老中阿部正弘

akaisan2006-01-20

 明治維新勉強シリーズです。 図書館で「幕末外交と開国」という新書を借りてきました。 教科書的には「黒船に乗ってペリーが浦賀にやってきて、1854年江戸幕府日米和親条約を結びました。」の数行で語られる歴史ですが、黒船来航から条約締結に至る状況を日米双方の一次資料をベースに検証している本です。 いや〜152年も前のことですが、人間の英知は深いものです。
 約300年の鎖国期間があったとはいえ、江戸幕府は世界に対してのアンテナをきちんと持ち、英仏露などがアジアで展開していた「帝国主義的覇権外交」「国際法における最恵国待遇」の意味をきちんと理解していたわけです。 そして、当時の新興国であるアメリカとの国交樹立を優先し、アメリカも(外交テクニックとしての一種のハッタリ・脅かしはあるにしても・・)アジアへの拠点づくりとしての意図を持ち、友好的に日本との交渉をスタートしています。
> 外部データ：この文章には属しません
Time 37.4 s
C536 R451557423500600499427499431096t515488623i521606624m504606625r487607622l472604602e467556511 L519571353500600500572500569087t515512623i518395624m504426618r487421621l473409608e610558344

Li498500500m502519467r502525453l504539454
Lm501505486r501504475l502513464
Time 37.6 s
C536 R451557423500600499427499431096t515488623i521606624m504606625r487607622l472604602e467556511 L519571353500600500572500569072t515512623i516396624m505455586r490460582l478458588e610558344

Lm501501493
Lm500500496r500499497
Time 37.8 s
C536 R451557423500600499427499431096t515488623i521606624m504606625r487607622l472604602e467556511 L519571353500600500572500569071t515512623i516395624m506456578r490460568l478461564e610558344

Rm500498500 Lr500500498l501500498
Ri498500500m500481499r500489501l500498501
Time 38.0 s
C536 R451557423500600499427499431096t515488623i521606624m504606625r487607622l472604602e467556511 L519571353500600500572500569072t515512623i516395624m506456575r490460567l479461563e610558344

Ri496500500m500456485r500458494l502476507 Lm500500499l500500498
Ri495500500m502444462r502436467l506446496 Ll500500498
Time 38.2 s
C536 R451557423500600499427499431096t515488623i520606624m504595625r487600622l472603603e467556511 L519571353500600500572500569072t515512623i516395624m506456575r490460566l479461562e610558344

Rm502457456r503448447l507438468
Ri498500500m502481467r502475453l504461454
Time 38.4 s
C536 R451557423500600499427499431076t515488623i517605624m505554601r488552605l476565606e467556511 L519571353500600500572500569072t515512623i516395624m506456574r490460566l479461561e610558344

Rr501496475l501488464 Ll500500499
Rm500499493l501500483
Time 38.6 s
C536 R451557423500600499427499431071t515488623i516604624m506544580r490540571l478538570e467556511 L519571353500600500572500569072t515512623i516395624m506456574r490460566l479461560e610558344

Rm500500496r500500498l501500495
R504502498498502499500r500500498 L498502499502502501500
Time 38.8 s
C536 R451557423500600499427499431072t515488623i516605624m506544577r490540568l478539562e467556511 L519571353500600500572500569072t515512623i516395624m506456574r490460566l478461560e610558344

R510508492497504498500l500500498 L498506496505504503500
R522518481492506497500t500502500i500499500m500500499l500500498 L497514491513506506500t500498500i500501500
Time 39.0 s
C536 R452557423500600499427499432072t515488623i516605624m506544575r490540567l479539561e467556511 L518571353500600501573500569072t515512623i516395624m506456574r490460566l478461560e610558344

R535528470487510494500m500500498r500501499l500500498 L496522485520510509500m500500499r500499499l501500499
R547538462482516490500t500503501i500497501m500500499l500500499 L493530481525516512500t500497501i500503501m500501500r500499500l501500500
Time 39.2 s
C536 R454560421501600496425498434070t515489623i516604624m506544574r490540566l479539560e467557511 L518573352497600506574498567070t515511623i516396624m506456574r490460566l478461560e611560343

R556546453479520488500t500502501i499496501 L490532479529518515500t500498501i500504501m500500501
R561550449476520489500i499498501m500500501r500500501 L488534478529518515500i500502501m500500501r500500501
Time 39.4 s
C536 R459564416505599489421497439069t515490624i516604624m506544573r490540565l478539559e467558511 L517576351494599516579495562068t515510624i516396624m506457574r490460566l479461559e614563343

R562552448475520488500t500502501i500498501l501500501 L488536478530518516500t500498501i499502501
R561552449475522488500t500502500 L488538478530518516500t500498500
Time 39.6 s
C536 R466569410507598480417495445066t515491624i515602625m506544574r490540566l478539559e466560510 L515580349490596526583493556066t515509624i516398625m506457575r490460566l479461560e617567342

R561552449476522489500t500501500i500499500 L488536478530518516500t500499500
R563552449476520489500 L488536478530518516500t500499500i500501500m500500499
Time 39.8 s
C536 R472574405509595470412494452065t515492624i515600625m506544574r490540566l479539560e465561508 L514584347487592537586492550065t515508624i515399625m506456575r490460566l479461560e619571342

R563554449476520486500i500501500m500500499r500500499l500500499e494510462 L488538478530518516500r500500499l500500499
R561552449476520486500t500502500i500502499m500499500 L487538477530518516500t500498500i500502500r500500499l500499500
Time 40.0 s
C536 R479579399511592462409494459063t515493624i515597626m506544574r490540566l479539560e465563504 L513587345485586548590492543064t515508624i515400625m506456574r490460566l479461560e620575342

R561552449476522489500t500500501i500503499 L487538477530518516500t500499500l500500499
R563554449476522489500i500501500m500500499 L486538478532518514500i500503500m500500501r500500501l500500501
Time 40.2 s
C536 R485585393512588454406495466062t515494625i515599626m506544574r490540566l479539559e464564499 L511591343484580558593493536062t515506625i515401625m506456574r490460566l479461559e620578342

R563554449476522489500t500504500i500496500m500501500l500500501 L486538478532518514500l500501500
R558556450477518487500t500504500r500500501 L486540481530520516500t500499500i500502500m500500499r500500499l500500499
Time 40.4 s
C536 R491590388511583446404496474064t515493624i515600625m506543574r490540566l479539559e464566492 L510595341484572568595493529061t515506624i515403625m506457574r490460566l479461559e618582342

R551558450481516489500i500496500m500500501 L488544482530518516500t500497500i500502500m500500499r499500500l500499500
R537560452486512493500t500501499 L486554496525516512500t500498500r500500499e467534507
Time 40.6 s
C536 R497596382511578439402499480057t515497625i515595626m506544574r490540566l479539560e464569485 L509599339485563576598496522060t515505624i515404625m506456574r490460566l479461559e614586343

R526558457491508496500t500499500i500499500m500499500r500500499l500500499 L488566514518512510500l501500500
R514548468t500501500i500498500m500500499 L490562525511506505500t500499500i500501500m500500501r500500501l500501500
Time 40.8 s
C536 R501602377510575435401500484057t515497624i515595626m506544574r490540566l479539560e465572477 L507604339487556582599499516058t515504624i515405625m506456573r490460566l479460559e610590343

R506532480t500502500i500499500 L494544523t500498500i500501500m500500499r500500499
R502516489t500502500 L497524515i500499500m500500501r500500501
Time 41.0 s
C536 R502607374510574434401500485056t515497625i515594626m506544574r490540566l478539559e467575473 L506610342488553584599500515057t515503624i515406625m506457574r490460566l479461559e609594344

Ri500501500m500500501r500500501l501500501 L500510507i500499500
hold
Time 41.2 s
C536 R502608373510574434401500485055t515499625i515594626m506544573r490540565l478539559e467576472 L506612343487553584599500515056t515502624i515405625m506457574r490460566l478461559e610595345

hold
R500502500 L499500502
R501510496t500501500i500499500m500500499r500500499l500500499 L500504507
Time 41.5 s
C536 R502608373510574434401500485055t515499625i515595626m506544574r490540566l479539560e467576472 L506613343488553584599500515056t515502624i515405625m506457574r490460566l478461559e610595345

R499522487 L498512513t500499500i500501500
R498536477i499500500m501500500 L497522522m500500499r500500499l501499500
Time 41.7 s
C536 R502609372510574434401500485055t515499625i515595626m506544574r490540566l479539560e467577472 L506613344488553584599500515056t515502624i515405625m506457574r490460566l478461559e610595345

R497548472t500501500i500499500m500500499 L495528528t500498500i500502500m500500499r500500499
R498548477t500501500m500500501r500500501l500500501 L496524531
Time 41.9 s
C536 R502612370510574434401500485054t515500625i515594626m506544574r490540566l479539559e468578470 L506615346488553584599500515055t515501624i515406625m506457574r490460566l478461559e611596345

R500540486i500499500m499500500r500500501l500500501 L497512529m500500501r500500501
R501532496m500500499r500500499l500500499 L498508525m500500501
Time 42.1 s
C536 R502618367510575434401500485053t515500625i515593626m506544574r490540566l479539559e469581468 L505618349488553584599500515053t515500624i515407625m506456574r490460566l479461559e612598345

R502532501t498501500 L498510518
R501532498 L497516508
 しかし読んでみて驚いたのは若き老中阿部正弘(当時35歳です!)を筆頭にしての幕府、また日本人の高い情報咀嚼力・外交能力でしょう。 1年前からペリー来航を事前情報としてつかみ、我彼の海軍力を把握しており、米国の来航目的をほぼ完全に掴んでいます。 また会談に臨んでは国対国、人間対人間の視点があり、劣等感もコンプレックスも偏見もなく、正論を持って粘り強くきちんと交渉しています。 国内においては幅広く意見を求め、勝海舟他の極めて優秀な人材を登用しています。 この阿部正弘の外交戦略のおかげで、当時の列強の植民地主義から日本そのものが救われたといっても過言ではないようです。 和親条約締結の後、1855年に長崎に海軍伝習所を設立しますが、残念ながら阿部正弘はこの3年後に39歳で病没してしまいます。